A mountain ultra isn't just a longer road race. The clock is dominated by climbing, descending and terrain — not by your flat 5K pace. If you train it like a road marathon, the mountain will find you out. Here's what actually moves the needle, and how a data-driven plan keeps it honest.
On steep ground, elevation gain often costs you more than distance. Two 30 km runs with 500 m and 2,000 m of climbing are completely different sessions. So plan and track your week in two dimensions: distance and vertical (D+). Building the legs and lungs to climb — and, just as importantly, to descend — is the work that decides your race.
Because Rurilab reads GPS and the elevation profile of every run, your climbing load is visible, not guessed. That lets your weekly vert build as deliberately as your mileage.
At altitude and on technical trails you move slowly, and a long day can mean many hours upright. Time on feet — total duration — is frequently a better guide to the training stress of a mountain run than distance. A five-hour hike-run with big climbing is a serious session even if the kilometre count looks modest.
Long back-to-back weekends (a big day followed by another on tired legs) are a classic ultra tool: they rehearse racing on fatigue without the injury risk of one impossibly long run.
Descending fast is trainable, but the eccentric muscle damage from long descents is real and slow to recover. Neglect downhills in training and your quads will fail before your heart or lungs do on race day. Deliberately practise descending, and respect that a descent-heavy session needs recovery like any hard workout.
Your flat goal pace is meaningless going up a 20% grade. In the mountains, steer by effort and heart rate (and, for many, by when to power-hike versus run). Even the strongest mountain runners hike the steep pitches — walking efficiently uphill is a skill worth training, not a failure.
Rurilab's paces come from your fitness (VDOT) for the runnable stuff, but its daily read leans on heart rate, load and recovery — the signals that still make sense when the terrain throws pace out the window.

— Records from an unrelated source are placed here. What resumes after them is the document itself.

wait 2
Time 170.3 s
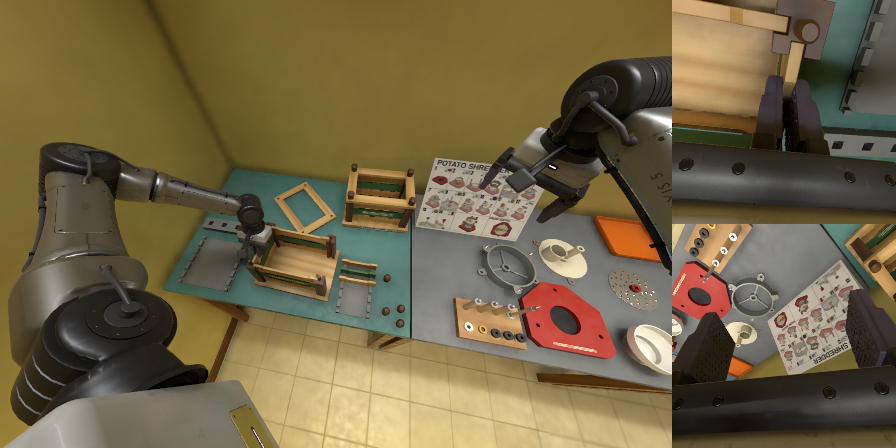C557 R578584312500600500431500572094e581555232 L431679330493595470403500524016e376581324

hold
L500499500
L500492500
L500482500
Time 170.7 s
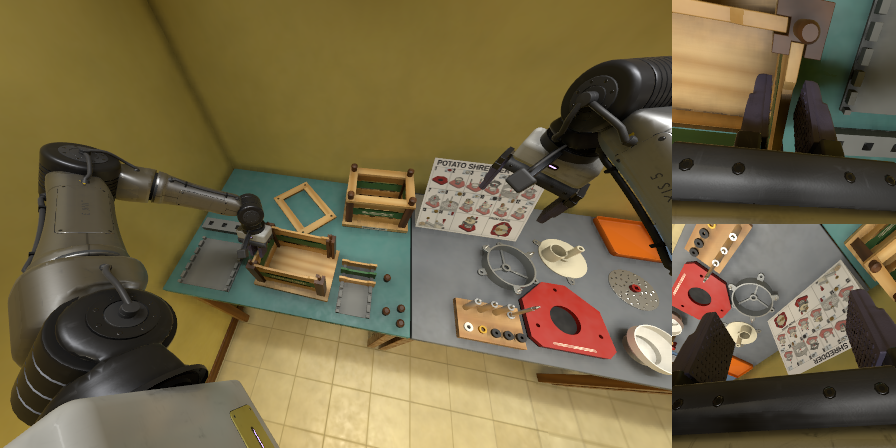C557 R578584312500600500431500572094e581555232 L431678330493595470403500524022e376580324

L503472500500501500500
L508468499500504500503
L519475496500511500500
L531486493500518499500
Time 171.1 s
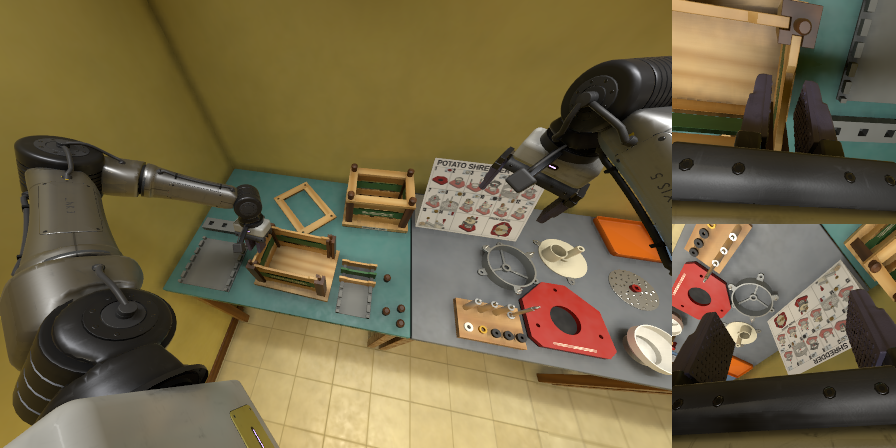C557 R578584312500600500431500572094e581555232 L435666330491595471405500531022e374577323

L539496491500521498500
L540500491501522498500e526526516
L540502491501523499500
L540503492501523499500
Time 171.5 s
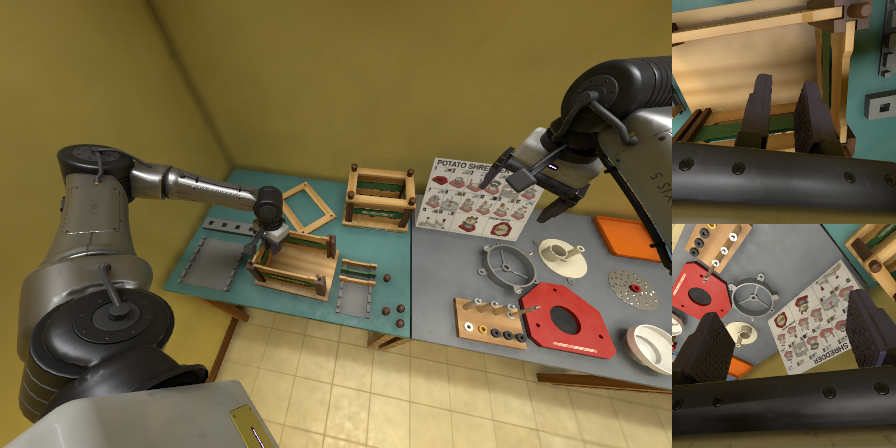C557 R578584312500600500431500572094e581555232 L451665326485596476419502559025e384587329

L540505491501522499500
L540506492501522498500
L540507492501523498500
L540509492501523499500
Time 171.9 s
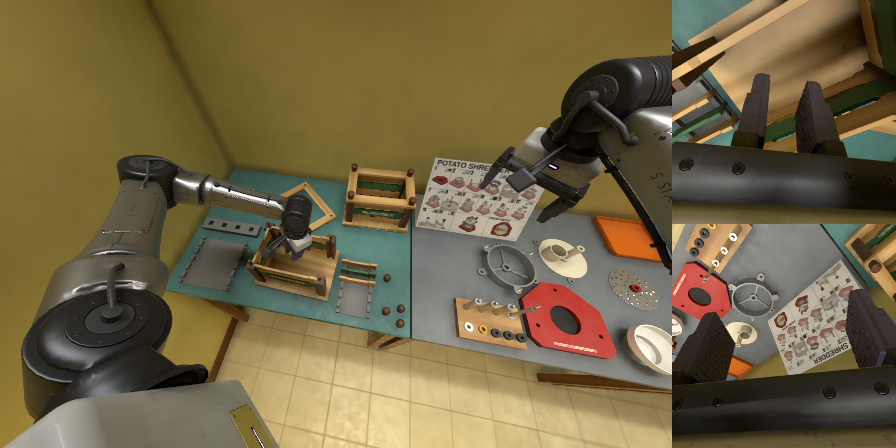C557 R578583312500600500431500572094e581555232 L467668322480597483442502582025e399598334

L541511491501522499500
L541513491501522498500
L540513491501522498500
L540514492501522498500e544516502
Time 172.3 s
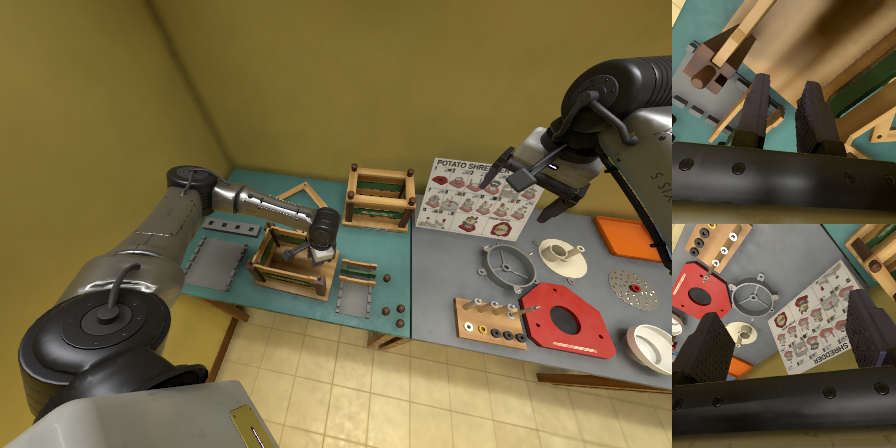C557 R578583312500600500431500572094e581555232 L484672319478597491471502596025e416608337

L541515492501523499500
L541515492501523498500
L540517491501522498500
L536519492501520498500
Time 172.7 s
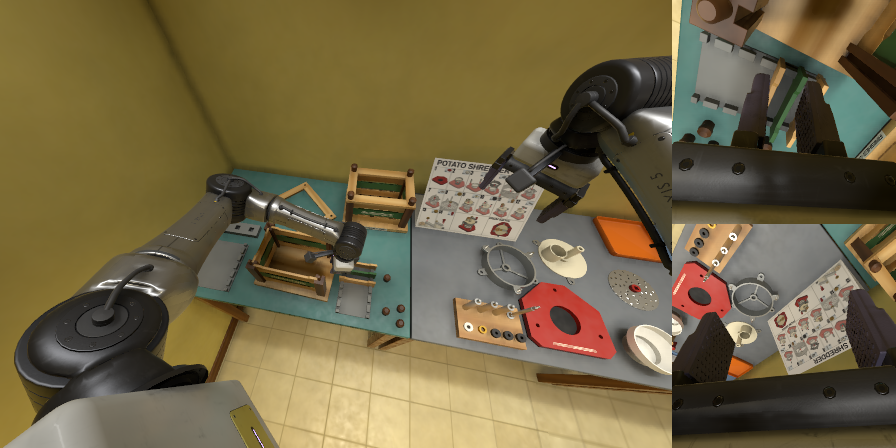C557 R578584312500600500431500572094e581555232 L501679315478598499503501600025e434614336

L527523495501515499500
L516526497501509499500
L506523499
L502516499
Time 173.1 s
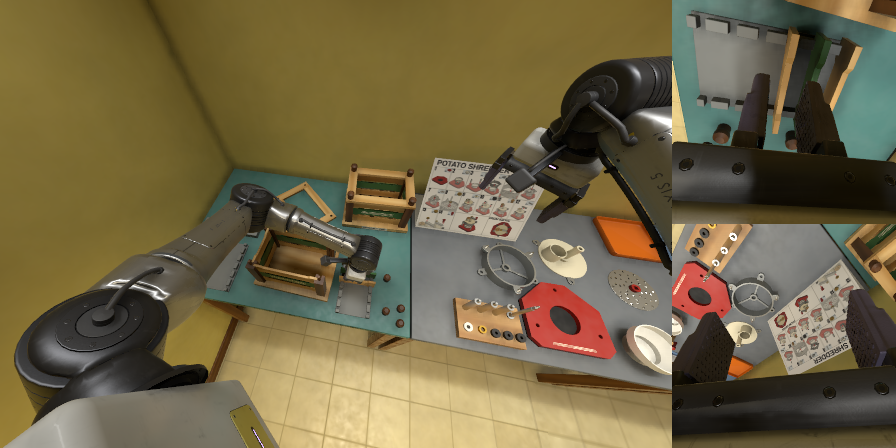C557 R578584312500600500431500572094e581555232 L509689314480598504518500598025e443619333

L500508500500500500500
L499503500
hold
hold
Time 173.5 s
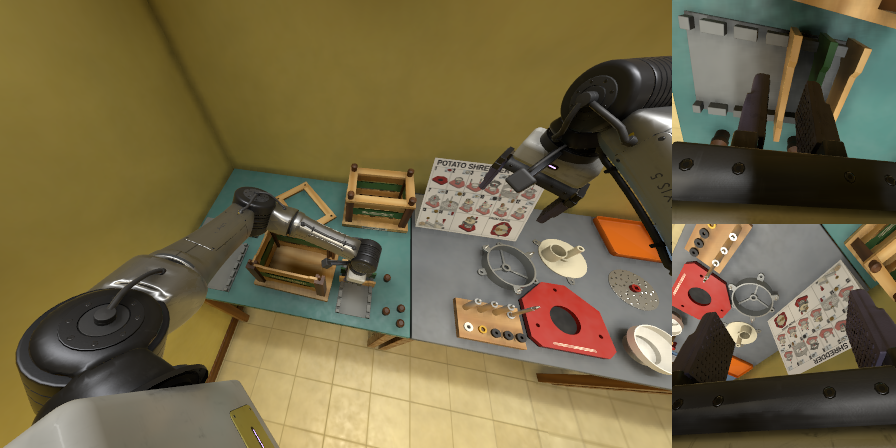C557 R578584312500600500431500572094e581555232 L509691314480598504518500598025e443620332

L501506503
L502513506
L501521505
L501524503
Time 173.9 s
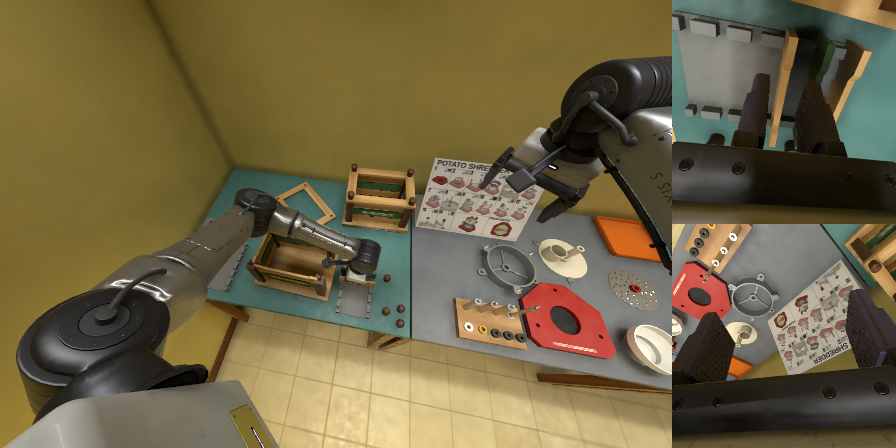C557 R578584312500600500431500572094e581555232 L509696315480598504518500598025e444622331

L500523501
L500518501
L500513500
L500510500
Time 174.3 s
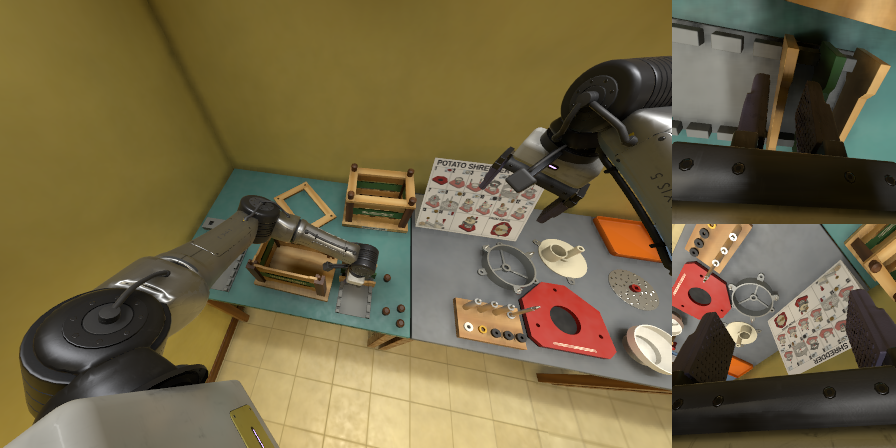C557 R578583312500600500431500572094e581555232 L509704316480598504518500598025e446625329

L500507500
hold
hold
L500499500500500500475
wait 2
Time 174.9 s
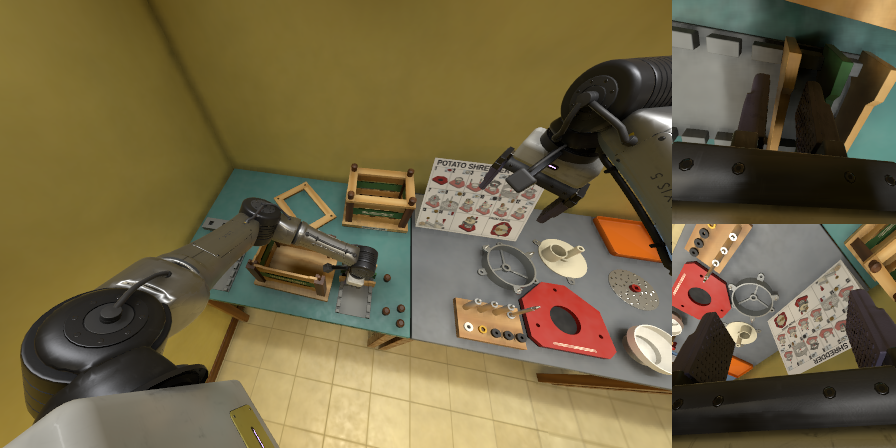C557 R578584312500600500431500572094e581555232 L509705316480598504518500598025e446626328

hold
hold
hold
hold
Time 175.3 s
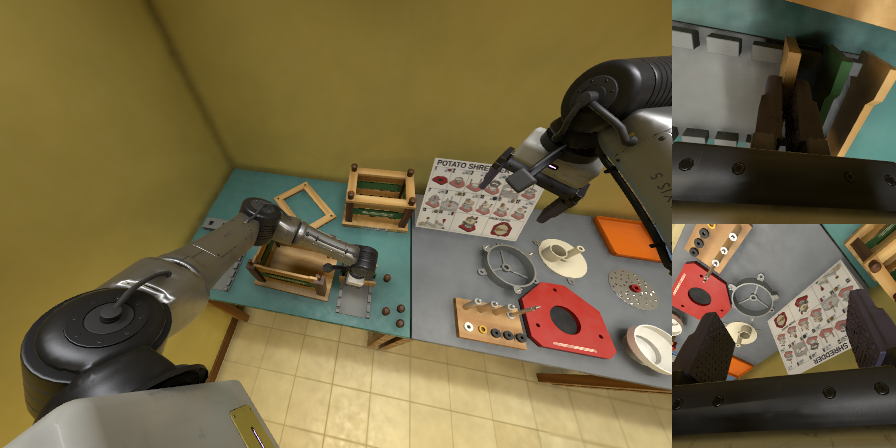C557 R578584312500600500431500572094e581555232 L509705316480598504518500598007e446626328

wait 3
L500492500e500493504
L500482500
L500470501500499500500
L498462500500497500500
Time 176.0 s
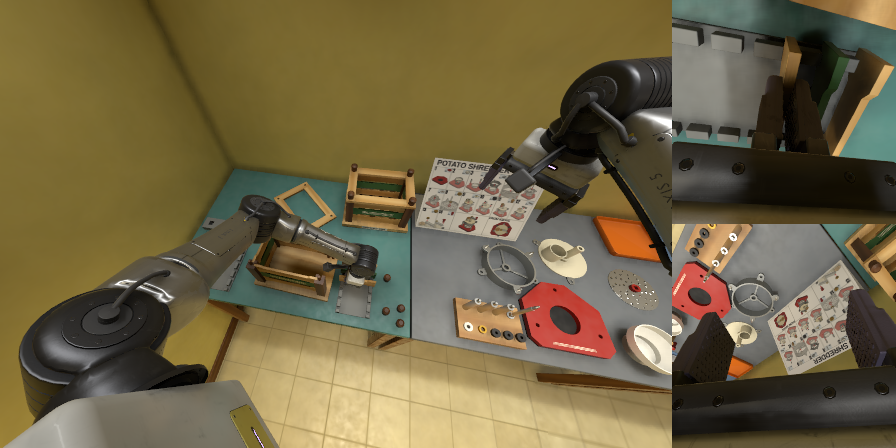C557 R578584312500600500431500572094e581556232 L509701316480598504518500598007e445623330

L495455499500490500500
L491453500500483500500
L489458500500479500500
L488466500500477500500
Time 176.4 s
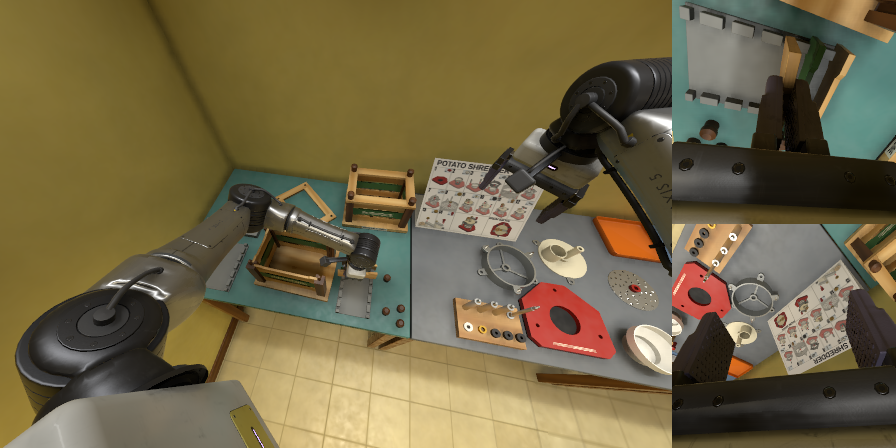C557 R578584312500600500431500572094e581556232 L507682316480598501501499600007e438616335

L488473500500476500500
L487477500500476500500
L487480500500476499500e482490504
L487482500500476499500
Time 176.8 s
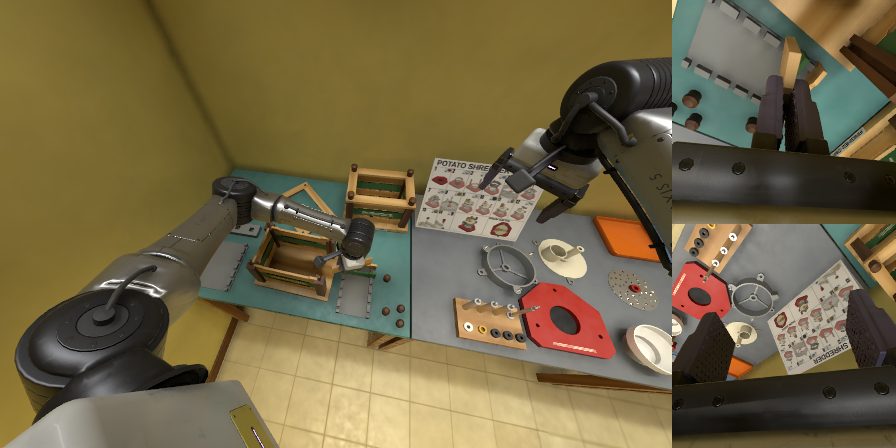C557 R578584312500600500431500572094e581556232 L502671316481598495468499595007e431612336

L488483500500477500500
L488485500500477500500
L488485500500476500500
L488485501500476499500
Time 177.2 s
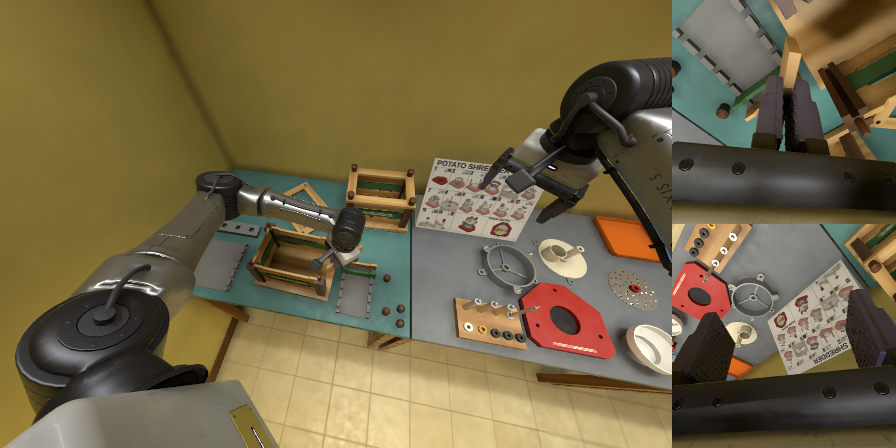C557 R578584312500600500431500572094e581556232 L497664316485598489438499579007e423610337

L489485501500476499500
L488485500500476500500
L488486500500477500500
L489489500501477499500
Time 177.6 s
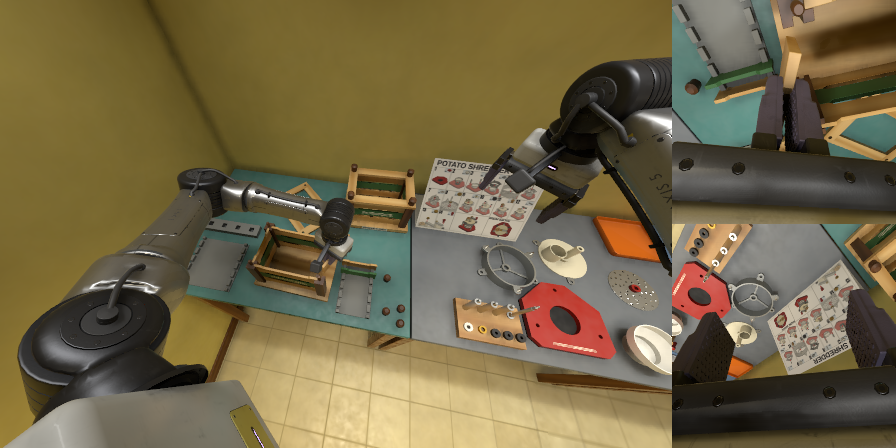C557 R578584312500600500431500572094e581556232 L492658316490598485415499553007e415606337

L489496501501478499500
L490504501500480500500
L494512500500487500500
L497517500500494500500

Big vert and long descents generate load that a mileage number alone hides. Tracking training load (CTL/ATL/TSB) alongside resting heart rate, HRV and sleep keeps you from stacking huge mountain days on top of unrecovered legs — the fast route to injury or a hollowed-out race. When life or fatigue intervenes, an adaptive plan rebalances the coming weeks instead of pretending the mountains didn't happen.
None of it is exotic — it's endurance fundamentals, pointed at vertical terrain and long hours, and adjusted to how your body is actually absorbing the work.